This summer's transfer market is, as expected, full of surprises, intrigues and power brokering.
From Radamel Falcao's shock move to Monaco to Barcelona's trumping of Real Madrid to Neymar's signature, the stories go on and on.
An interesting part of any transfer market is the reluctance of clubs to rival one another for the same players. Goal.com reported in June that Real Madrid chiefs were eager to reach an agreement with Manchester City executives over common transfer targets, namely Isco and Edinson Cavani.
The report claimed Madrid didn't want to be drawn into a bidding war with City, especially over Cavani. The Spanish outfit beat City to Isco's signature anyway.
With Tottenham last season, Real Madrid came to a partnership agreement with Spurs as part of Luka Modric's switch to Madrid; the purpose is to avoid a cold war of sorts, especially where player transfers are involved.
In Spain, the mutual agreement and respect between the two Madrid outfits, Real and Atletico Madrid, caused Sergio Aguero to move from Atletico to City in 2011, and also likely deterred Real from bidding for Falcao. And to be honest, it is best for clubs to respect each other's targets unless it is absolutely necessary not to.
Sometimes two clubs may target the same player as their key signing for a particular window. It is then impossible not to rival one another for that player's signature. This window, Edinson Cavani is the subject of such rivalry.
Manchester City and Real Madrid have since cooled their interest in the player owing to Napoli's insistence on collecting the player's full release clause of £53m, reportedly leaving Chelsea in pole position to land the striker, who was even said to have wanted a move to London.
Late last week however, the tides turned as Paris Saint-Germain entered the race with a mega offer to usurp Chelsea's long, patient talks.

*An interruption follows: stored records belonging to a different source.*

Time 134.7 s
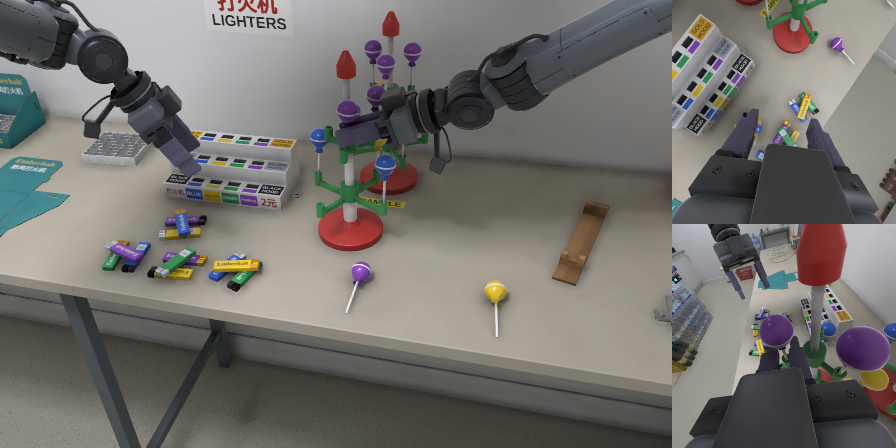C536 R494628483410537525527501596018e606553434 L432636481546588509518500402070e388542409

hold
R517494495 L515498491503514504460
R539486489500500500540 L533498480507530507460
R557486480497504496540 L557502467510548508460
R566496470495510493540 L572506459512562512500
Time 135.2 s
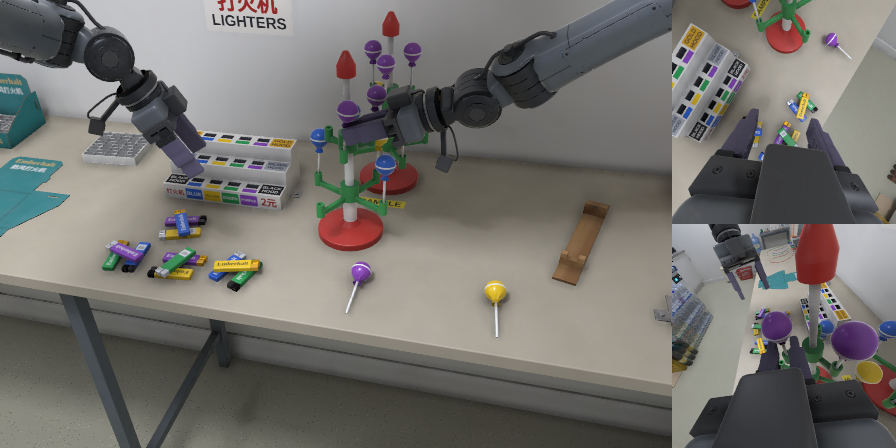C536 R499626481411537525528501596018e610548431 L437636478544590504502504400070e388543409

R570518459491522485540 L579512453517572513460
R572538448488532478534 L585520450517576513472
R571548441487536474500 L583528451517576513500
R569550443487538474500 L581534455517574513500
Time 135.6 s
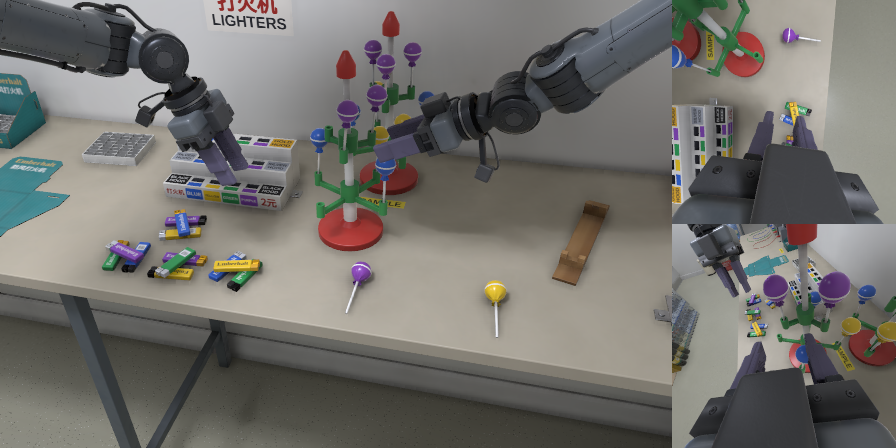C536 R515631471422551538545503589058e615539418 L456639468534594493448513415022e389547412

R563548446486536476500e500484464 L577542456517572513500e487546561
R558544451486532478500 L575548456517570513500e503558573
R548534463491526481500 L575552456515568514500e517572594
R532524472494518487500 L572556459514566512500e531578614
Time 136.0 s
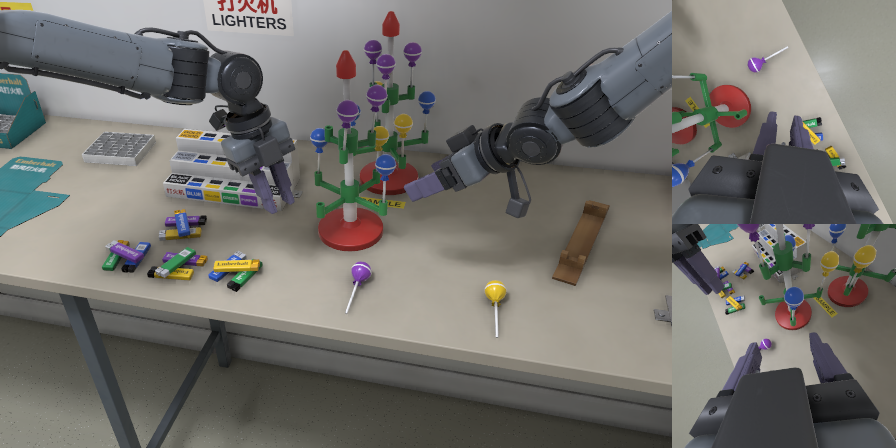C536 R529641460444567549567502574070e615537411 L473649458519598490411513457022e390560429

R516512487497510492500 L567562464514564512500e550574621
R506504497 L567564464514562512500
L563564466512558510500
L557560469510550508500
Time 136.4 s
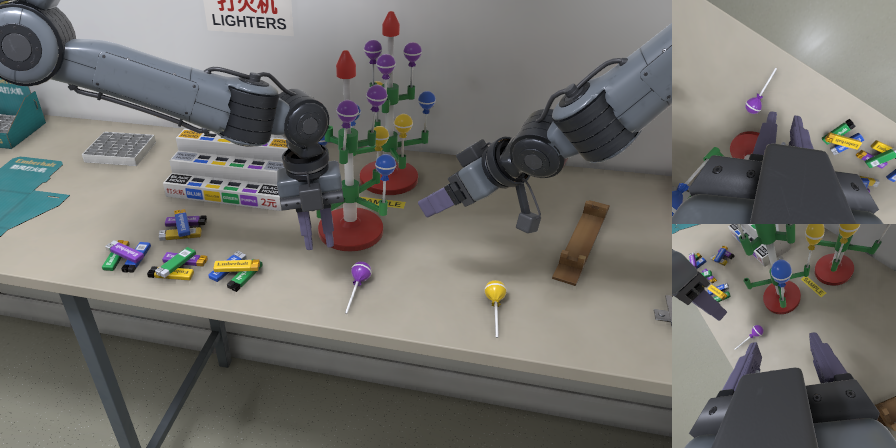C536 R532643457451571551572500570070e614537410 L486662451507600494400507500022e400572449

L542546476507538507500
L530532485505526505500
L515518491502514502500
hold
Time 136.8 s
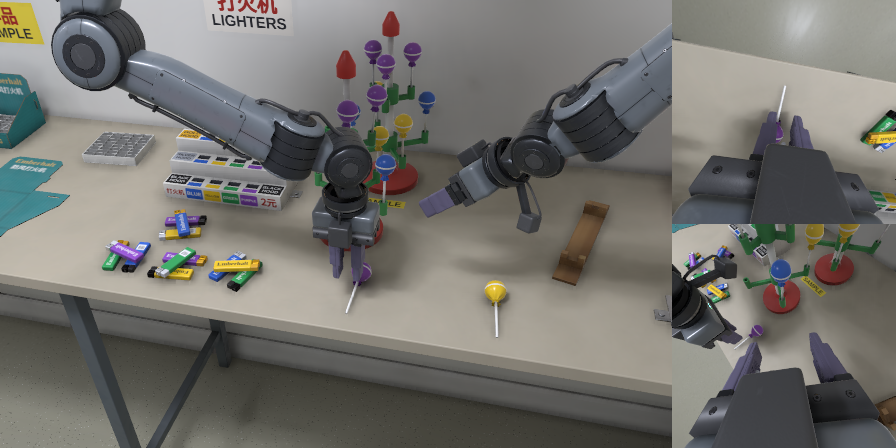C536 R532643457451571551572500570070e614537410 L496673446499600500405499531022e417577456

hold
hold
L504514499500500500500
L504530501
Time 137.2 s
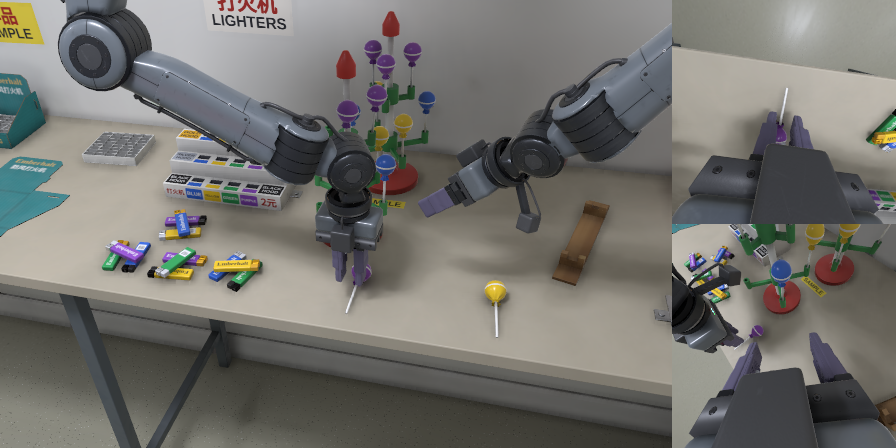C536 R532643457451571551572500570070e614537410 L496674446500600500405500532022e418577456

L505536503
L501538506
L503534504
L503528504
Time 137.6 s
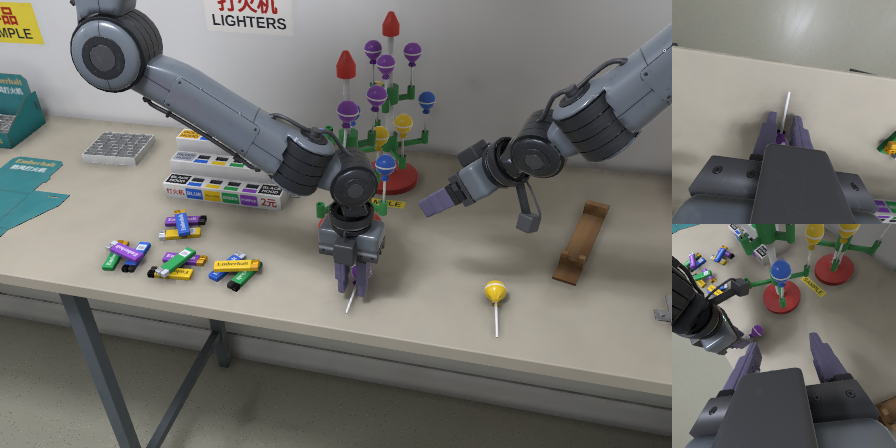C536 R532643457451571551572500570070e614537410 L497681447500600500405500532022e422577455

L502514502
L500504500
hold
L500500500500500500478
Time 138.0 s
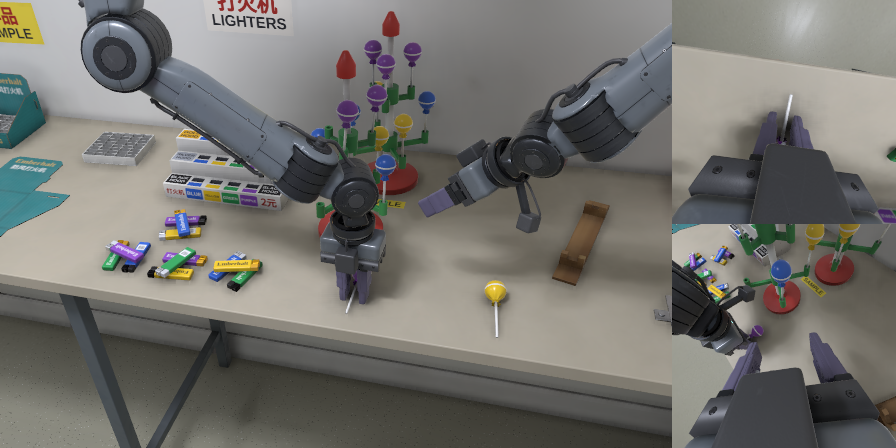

Newer reports claim a deal will be completed with PSG as early as Tuesday and Chelsea will lose out on their long-standing target, while Goal reported on Thursday that PSG are set to rival Chelsea for Roma's Danielle De Rossi, meaning the Blues face competition for two of their long time reported targets from the same club.
Chelsea are not a club used to having their targets snatched from under their noses - they certainly robbed City of Eden Hazard last year - but then, no club is. Should Cavani's transfer to PSG go through, and De Rossi's probably, the big spending French champions - who are probably after Cavani and De Rossi just because Monaco have Falcao and Joao Moutinho - will only have made an enemy with the super wealthy London giants, and Chelsea will surely take the loss to heart considering that they wanted the players first.
Such rivalry could prove to be fatal or interesting for football - just watch any El Clasico, London derby or Manchester derby.
If PSG successfully sign Cavani, kudos to them, because it is not a question of who comes first, but who wants it most. The thrill of this particular transfer will not be in the transfer itself, but in the aftermath of the transfer.